With transmutation and the option for recycling it altogether, waste is not an issue. Only the low fission parts of the spent fuel is low-grade active for longer than 1000 years, but this is such a low level of radiation, it is comparable to natural uranium formations and not an issue. The high radiation part of the fuel has lost the dangerous level of radiation in less than 1000 years and can be recycled before. The arenic compounds and other substances as byproduct of copper etc production for the mass of renewables have a much longer shelf life of toxitity. Also, you need more of them.
- So we need to find secure expensive, leak-free storage only for 1000 years? Most countries cant even plan 5 years ahead.
- No words on generated Energy produced per Dollar.
Your rebuttal is not as significant as you might think.

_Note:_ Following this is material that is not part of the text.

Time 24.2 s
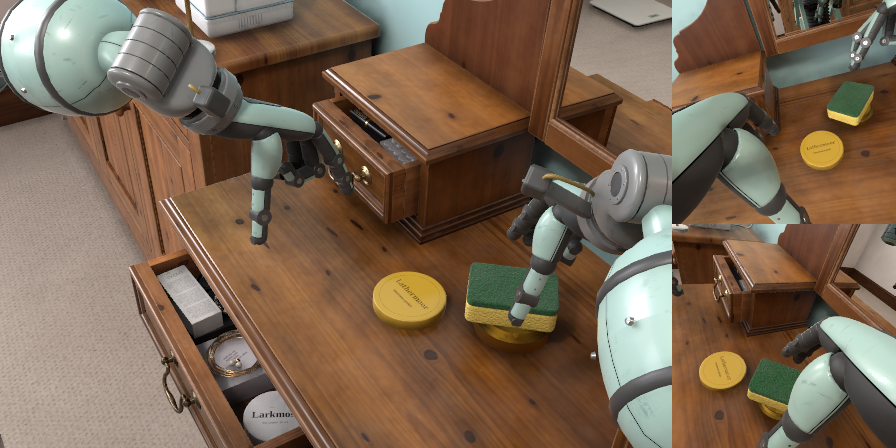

This is on top of an LCOE that is 5x that of solar or wind power and the need for catastrophe insurance to be provided essentially for free by the taxpayer on top of that.
(Fukushima cost about $1 trillion to clean up, the liability cap for US plants is about $250 million because otherwise private insurers who understand the risks better than you or I WILL NOT shoulder the liability)
The cost of nuclear can be dragged down by taking various risks that the people getting that sweet free catastrophe insurance would probably be happy with.
> But [solar at 7%] remains eclipsed by wind, which grew to 8% last year, and nuclear to 9%.
Which is a bit mangled but seems to be suggesting nuclear grew to 9%.
Nuclear did grow slightly in absolute terms, but in percentage terms it hit a 45 year low as the total grew faster and so the share shrunk.
Yes, waste is an issue. We only recently got the first permanent storages and their viability is to be tested.
Dropping barrels in the ocean was just kind of recently disallowed. Nuclear waste processing still drops contaminated water into oceans and rivers.
Water is a brilliant radiation absorber. But you can be sure this radiation will at some point reach the food chain. These are insurmountable costs and other technologies don't have these problems, toxicity of materials is different from ratiation from decaying materials.
Perhaps there is a place for nuclear power, but its problems should not be ignored or downplayed as well as its costs.